Referring to how the Australian Rules game had made clear tactical advances over the last 30 years, Eade predicted that this would be a significant help in the clashes with Ireland at the Etihad Stadium on Friday night and the Metricon Stadium on the Gold Coast a week later.

"They (Ireland) have had their thoughts for 100 years and they've stayed the same, whereas our game has evolved and our thinking has evolved.

"I think we've got a lot more willingness to try different things. They're very much about sticking to the tried and true, the way it's been played for a long time. We probably try to push out the boundaries at times," said Eade.

The Australian coach pointed to zonal marking systems as an example of where his side could have an advantage, but did concede that it wasn't as easy to implement in the mixed game.

"When you set up zones (in Australian football), it's usually from a stoppage situation where you've got a time lapse to be able to do that, but International Rules is non-stop," he said.

"Even from a point kick-in in the AFL, even if it's quick play-on, there's still a two- or three-second lag, whereas in this game there's none. Maybe the zones start a little deeper, further up the ground."

It will come as a surprise to the Gaelic football world to learn that Australia has detected no tactical advances and, while International Rules isn't exactly an easy environment to showcase fresh thinking, it does afford Irish manager Anthony Tohill and his coaches an opportunity to come up with strategies which will discommode the hosts.
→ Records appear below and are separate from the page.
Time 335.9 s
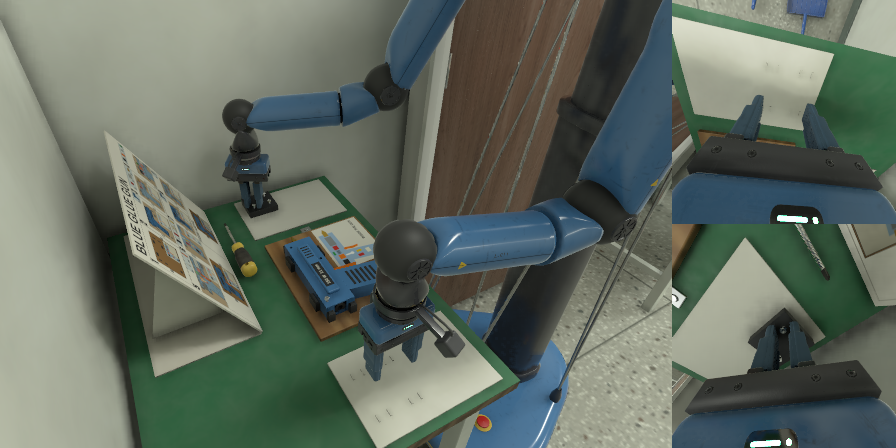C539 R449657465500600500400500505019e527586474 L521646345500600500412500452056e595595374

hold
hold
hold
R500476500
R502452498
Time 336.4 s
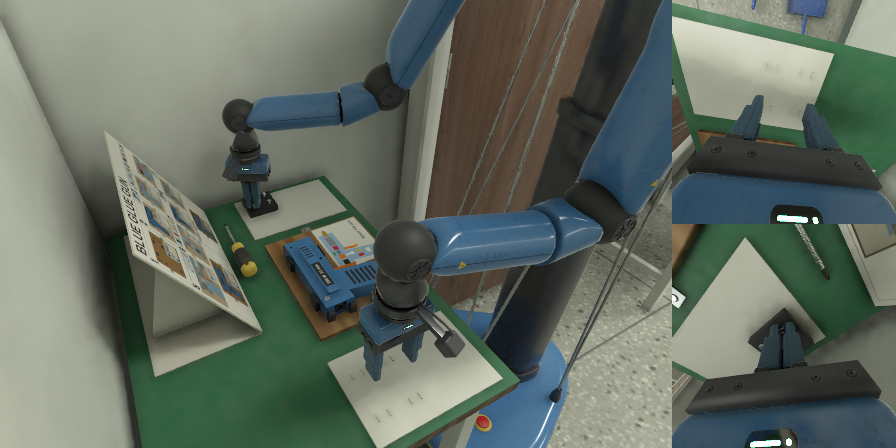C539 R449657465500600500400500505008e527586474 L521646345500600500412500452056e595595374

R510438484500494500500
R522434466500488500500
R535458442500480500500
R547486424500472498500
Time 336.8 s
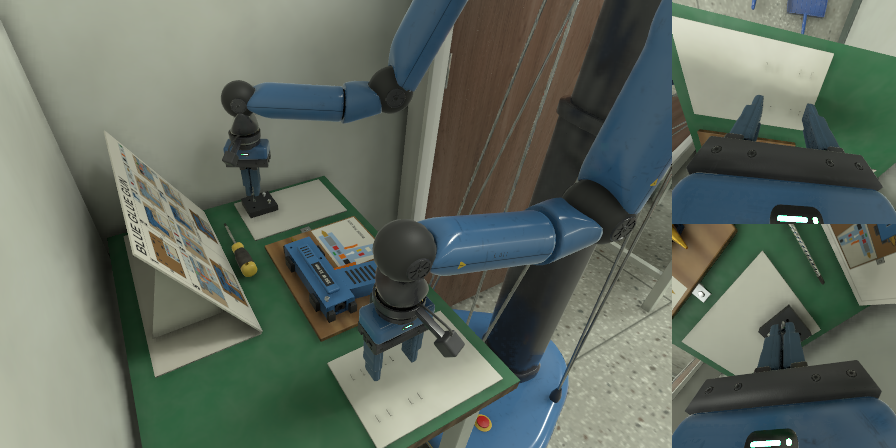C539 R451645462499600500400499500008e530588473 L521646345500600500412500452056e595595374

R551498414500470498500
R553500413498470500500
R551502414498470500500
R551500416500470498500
The round ball used to cause all sorts of problems for Australia but they have improved immeasurably in that area.

Indeed, their kicking in the Test matches in Limerick and Croke Park last year was better than Ireland's, which was something of an embarrassment for their rivals, who were the supposed experts in that area.

However, with only four of last year's squad -- Brad Greene, James Frawley (both Melbourne), David Wojcinski (Geelong) and Stephen Milne (St Kilda) -- aboard for the hosts this time, it remains to be seen how refined Australia's kicking skills are in this series.
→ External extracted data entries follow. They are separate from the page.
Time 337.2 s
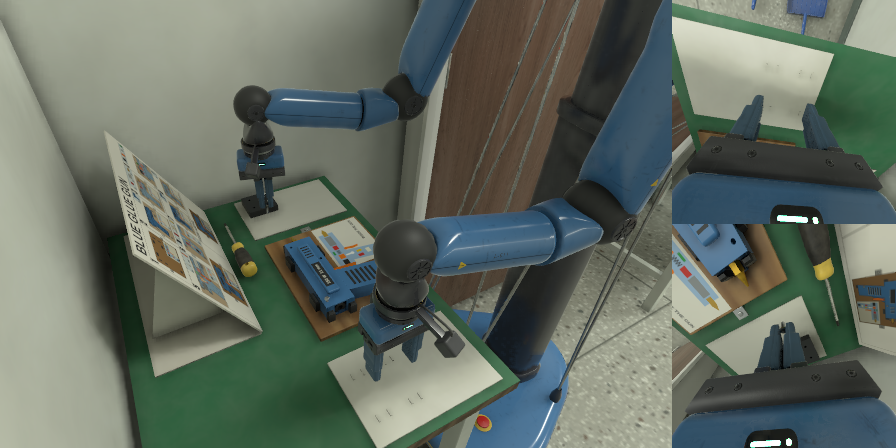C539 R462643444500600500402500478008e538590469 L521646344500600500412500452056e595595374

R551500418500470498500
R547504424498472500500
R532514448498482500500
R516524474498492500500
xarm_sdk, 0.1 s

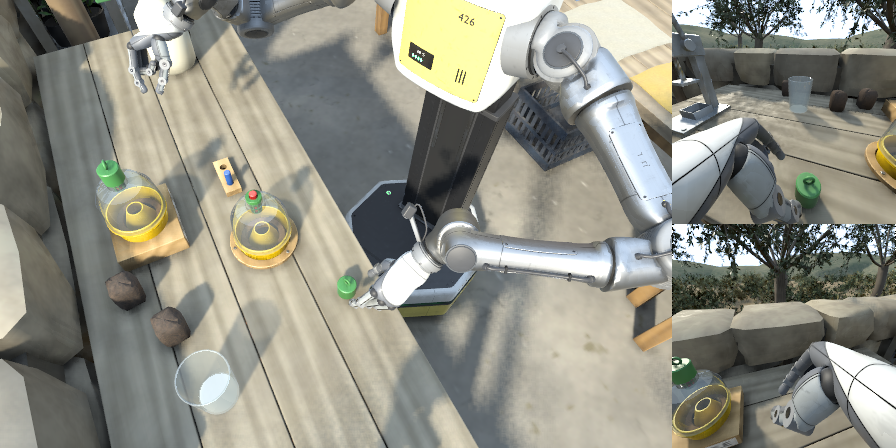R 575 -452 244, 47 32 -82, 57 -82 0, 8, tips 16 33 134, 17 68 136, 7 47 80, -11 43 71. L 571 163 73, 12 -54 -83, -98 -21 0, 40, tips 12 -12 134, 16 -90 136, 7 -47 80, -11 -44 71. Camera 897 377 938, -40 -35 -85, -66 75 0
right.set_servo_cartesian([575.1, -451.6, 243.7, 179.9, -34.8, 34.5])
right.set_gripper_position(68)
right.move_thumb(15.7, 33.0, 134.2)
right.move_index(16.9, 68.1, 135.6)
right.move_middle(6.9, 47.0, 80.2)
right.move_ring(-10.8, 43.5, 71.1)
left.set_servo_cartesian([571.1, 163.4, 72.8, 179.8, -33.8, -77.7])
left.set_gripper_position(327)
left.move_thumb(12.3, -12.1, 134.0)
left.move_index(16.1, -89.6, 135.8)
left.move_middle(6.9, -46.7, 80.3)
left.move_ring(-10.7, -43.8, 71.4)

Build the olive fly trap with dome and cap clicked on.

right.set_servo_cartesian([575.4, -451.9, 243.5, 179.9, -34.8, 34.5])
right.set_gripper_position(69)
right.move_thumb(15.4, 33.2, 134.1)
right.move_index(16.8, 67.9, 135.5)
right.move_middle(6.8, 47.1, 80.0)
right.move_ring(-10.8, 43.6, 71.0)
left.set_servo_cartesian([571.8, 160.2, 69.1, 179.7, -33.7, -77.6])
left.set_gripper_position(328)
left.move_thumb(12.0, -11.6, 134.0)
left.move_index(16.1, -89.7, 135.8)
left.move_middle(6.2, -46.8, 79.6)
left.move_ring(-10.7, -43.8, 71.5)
Several of the Australian squad came together for optional training sessions last week to work on kicking practice.

Eade said they would continue to concentrate on that crucial aspect of the game all week. They had their first full session yesterday, before heading to Torquay for a training camp.


Despite last year's disappointing experience, Ireland will still be hoping to have a considerable advantage when it comes to kicking the ball but, according to Eade, they could have problems in other areas.

"Obviously they (Ireland) have got their issues with parts of this game that aren't in theirs, like tackling and the physicality of it, and obviously with us, playing with a round ball is the biggest adjustment we've got to make.

"Being able to control it and kick it and get it to where we want it to go to, and also the bouncing of it -- it bounces really high when it hits the deck," said Eade.

Any mention of physicality raises fears about whether there is even a possibility that the Australians will return to the violent behaviour which marred the 2005-06 series, leading to its suspension for two years.

The official Australian view is that that there won't be a recurrence, but comments from one of their players, Jake King, raised questions as to the attitude this time.

He cited "Chris Johnston going berserk" as one of the most famous moments in his memory of Ireland- Australia games, an occasion which was seen in a less flattering light in Ireland after the Australian committed some dreadful fouls in the 2005 series.